Sam Altman has sent a personal apology to the people of Tumbler Ridge, British Columbia, telling the town he is “deeply sorry” that OpenAI did not alert police before a mass shooting that killed eight people and wounded dozens. The OpenAI CEO acknowledged the community’s grief and said a direct apology was necessary even as families are still mourning, as scrutiny intensifies over how AI companies spot and escalate potentially dangerous user behavior.
In a letter on Thursday, Altman wrote, “I am deeply sorry that we did not alert law enforcement to the account that was banned in June,” and pledged that OpenAI would work with governments and mental health experts to prevent anything similar from happening again, according to The Associated Press. British Columbia’s premier later shared the letter publicly, and it was posted on a local site in what Altman described as an attempt to respect how the community wanted to handle its grieving process.

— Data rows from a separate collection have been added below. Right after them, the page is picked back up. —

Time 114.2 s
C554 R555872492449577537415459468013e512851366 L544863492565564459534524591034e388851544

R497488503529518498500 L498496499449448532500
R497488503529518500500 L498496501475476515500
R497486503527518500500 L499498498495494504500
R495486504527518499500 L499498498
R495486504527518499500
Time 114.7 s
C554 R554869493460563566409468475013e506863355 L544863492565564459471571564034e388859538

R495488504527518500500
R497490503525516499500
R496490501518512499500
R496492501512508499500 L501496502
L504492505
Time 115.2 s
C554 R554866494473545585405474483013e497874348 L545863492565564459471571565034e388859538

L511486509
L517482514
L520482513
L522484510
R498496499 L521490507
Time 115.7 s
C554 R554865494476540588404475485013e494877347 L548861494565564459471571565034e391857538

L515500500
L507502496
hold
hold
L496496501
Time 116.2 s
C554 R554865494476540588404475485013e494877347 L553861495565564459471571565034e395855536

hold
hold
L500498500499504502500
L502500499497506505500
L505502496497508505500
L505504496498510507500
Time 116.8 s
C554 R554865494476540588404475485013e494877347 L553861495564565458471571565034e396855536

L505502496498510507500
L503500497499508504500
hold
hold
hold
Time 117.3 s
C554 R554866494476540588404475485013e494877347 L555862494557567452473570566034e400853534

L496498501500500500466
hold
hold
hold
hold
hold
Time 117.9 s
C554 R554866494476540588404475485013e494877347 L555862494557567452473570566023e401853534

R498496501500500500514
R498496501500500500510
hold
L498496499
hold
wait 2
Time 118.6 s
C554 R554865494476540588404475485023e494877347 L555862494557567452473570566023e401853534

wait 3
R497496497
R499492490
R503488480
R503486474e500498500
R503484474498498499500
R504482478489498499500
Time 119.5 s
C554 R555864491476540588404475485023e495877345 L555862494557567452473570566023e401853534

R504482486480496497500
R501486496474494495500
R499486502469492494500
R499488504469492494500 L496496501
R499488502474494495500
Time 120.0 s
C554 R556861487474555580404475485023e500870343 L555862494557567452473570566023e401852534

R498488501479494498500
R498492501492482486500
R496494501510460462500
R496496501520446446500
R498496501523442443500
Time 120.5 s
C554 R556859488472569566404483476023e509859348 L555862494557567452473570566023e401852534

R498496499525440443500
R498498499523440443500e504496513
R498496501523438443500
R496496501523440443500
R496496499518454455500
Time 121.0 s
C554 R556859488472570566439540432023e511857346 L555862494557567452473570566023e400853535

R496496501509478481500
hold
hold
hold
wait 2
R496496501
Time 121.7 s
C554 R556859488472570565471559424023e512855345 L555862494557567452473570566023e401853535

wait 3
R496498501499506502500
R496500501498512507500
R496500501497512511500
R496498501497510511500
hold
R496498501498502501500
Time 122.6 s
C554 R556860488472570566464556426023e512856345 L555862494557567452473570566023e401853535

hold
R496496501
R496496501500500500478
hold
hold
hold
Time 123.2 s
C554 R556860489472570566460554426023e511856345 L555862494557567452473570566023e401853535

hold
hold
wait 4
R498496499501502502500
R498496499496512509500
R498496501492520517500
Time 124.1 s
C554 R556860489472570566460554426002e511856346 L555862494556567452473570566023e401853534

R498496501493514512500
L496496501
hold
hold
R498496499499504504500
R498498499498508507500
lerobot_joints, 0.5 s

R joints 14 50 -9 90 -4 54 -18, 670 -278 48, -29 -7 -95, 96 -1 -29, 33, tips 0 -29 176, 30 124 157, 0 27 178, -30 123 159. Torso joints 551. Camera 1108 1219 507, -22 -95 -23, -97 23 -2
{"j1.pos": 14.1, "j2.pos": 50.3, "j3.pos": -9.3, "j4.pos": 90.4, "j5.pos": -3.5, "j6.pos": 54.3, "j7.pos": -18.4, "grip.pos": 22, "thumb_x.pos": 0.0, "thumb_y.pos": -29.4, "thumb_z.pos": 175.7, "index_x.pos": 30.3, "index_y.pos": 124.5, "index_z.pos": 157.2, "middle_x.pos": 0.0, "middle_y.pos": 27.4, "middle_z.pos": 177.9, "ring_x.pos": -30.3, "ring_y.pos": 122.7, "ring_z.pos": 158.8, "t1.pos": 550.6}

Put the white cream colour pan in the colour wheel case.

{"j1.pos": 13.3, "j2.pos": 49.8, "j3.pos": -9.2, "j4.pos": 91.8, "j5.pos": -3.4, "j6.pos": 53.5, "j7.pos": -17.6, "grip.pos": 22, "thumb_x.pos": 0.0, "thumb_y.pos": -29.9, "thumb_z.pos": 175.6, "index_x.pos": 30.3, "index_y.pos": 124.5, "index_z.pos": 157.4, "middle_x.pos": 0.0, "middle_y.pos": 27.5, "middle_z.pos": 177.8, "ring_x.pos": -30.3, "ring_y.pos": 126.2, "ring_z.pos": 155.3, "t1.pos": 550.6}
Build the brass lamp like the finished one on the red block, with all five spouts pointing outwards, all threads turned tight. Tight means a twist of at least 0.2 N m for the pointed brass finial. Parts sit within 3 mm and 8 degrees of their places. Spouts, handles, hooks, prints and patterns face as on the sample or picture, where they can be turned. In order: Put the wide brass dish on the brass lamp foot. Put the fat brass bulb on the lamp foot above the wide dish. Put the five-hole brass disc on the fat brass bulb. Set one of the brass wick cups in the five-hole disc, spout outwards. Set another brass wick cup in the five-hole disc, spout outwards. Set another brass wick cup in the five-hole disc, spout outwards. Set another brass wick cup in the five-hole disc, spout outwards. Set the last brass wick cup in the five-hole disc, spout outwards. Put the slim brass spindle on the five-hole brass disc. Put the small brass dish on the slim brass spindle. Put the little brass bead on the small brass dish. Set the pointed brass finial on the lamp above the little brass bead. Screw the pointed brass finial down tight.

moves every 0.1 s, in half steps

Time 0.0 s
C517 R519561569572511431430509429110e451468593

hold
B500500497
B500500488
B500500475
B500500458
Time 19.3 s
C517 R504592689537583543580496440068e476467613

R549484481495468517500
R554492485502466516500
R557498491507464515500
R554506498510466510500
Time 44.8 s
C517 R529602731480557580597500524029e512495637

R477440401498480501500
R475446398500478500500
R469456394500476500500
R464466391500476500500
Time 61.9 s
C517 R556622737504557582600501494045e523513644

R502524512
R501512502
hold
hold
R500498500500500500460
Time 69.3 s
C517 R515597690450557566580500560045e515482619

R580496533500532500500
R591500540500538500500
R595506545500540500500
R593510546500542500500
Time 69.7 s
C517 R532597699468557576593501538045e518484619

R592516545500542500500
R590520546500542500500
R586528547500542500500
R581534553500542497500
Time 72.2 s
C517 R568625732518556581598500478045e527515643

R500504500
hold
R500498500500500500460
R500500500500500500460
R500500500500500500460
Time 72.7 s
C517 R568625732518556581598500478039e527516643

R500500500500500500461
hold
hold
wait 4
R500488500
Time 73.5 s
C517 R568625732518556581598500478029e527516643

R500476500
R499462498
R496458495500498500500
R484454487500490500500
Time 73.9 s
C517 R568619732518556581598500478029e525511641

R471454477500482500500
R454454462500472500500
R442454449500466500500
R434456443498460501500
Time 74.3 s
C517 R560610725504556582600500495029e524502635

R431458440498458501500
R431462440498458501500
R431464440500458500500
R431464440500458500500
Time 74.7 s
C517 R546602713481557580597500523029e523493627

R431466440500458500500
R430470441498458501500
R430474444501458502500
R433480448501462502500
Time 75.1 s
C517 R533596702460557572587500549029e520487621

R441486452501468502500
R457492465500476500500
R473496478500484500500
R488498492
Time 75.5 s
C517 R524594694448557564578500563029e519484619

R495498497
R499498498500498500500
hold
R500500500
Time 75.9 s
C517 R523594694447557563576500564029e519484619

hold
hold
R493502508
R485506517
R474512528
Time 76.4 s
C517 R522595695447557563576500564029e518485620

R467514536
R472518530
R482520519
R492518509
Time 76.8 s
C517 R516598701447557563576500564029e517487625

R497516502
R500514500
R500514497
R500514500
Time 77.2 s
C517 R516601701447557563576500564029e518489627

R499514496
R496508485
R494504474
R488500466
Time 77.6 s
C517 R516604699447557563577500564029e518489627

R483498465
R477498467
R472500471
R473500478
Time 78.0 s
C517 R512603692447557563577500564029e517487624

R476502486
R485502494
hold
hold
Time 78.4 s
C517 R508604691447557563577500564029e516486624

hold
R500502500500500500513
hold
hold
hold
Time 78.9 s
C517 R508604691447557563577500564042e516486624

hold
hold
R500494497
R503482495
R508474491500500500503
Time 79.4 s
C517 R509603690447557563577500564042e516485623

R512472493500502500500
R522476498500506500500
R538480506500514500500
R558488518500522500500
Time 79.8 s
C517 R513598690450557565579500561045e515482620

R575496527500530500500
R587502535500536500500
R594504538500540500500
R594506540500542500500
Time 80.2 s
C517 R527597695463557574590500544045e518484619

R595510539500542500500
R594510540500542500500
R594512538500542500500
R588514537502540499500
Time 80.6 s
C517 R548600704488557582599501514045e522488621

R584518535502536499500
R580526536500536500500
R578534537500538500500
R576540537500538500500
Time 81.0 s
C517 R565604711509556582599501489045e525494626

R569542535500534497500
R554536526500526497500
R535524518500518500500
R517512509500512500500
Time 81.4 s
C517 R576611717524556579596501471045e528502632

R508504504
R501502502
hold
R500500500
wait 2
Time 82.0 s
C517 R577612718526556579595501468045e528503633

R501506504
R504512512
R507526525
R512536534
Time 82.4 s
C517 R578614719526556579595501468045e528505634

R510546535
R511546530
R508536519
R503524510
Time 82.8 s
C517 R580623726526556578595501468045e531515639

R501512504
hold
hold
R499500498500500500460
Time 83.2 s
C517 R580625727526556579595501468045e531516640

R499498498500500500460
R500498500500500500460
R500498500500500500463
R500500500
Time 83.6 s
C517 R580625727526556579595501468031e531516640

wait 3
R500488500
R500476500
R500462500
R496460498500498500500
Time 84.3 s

Authorities say the shooter, 18-year-old Jesse Van Rootselaar, killed family members at a home before attacking Tumbler Ridge Secondary School on February 10, leaving eight people dead and dozens injured. Van Rootselaar died of an apparently self-inflicted gunshot wound, police said, as reported by The Associated Press. After the attack, it emerged that OpenAI’s systems had flagged and later banned a related ChatGPT account in June, a revelation that has fueled demands from Canadian officials for far more transparency.
Published reports say OpenAI’s abuse-detection tools flagged the user’s conversations months before the shooting and that some employees debated whether to bring the case to law enforcement. The company ultimately decided the activity did not meet its threshold for a credible or imminent threat, according to The Guardian. Those internal disagreements, and the choice not to notify police, now sit at the center of lawsuits and government investigations into how AI platforms should handle violent or threatening content.
Legal exposure and political fallout
In March, the mother of a critically injured 12-year-old victim filed a civil claim in the British Columbia Supreme Court alleging that OpenAI had “specific knowledge” that the shooter was using ChatGPT to plan violence, according to Global News. The company is also facing a separate wrongful-death lawsuit from the parents of a California teen who say ChatGPT helped their son research suicide methods, a case detailed by TechCrunch that has already driven changes to the product’s safety features.
OpenAI's response and the next steps
OpenAI says it has been updating ChatGPT’s safety systems and partnering with mental health professionals to improve how the chatbot responds when users show signs of psychosis, mania, self-harm, or intense emotional attachment. The company has framed those changes as part of a broader push to reduce the risk of future harm, according to Business Insider. Altman’s letter, combined with meetings Canadian officials held with OpenAI executives earlier this year, suggests regulators intend to press the company for clearer and tougher escalation rules.
Canadian officials have already summoned OpenAI representatives to Ottawa to explain how those rules currently work, and provincial leaders say the episode could spur new requirements for how AI companies report potential threats, according to The Associated Press. For Silicon Valley, and San Francisco in particular, where OpenAI is based, the fallout is a stark reminder that safety failures abroad can quickly turn into local political and legal headaches.